The pattern is: “Pop quiz!”
These are masked rhetorical questions, asked by a leader, to a team or team member to gauge the quality of the work or the approach.
Pop quizzes sound like questions, but they’re really not. They’re really an impromptu test. Did you get the right answer? Or did you get the wrong answer?
An earnest question is approached with genuine curiosity. As the leader, I have in my head a scenario I’d like to make sure is covered in our solution. Instead of pop-quizzing and asking the team “hey, what should happen in scenario X?” (which is a pop quiz), I asked “Can you tell me about scenario X?”
It seems like a small change but I argue the difference is massive.
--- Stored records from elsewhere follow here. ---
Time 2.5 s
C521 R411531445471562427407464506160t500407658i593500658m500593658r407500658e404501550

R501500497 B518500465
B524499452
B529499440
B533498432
The way you can tell if you’re imposing a pop quiz is whether or not your response to their answer is “yes”, “that’s exactly right” or some variant thereof. It implies there is a right answer and a wrong answer.
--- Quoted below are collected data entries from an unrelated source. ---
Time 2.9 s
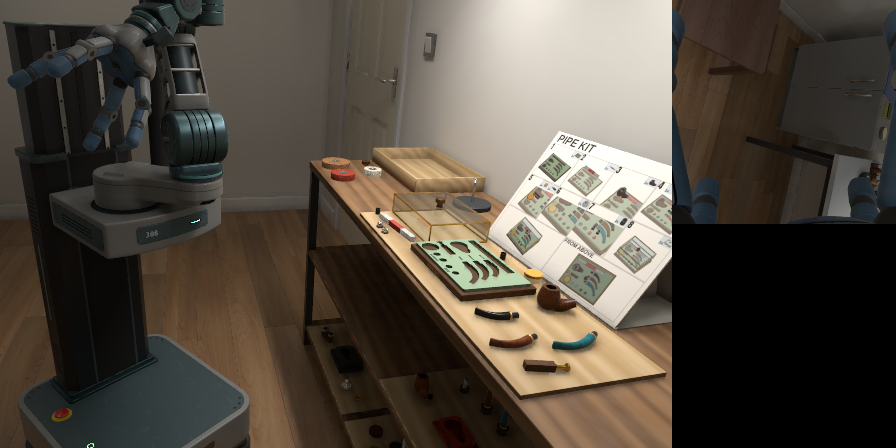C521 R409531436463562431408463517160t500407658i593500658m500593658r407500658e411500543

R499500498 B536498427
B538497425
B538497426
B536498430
If, instead, your answer is “that’s interesting”, or “I didn’t know that”, or even “wow, they haven’t thought this through, we need to course correct” - congratulations, you asked an actual question.
Why are pop quizzes bad?
Pop quizzes are an insult to the team. It demonstrates that you don’t trust them, and that rather than judging based on the results they deliver, rather than approaching from a place of curiosity, you approach from a place of “I already know the answer”. If you already know the answer, why didn’t you give it to them already? It’s a double bind.
Real questions are way better. They sound more like: “how are you thinking about the problem?” If the answer is “we aren’t” - then great, you’ve highlighted the issue and can now help them work through it. If the answer is “here’s a solution”, they have demonstrated that they’ve thought through the problem at least enough to have solved it. (If you disagree with their solution, consider again whether this is a form of a “leader knows best” or if you’re actually genuinely curious to hear what they have to say.)
The great thing about real questions is that everyone learns - you get to learn about how your team solves problems, what their level of scrutiny and depth is, where there are gaps, and potentially even better solutions than you would’ve thought of. The team gets an authentically curious leader who reinforces their strengths and shows them with their words and actions that they’ve built credibility to solve problems.
Pop quizzes imply that you’ve already got the answer, they need to just listen to you, and by the way if they didn’t get the answer right, they got the answer wrong.
Pop quizzes encourage the team to turn their brain off, avoid speaking truth to power, do the bare minimum, wait for you to have all the answers to everything.
Genuine questions encourage the team to engage their brains, tell the truth, go above and beyond, and make better decisions while you go have dinner.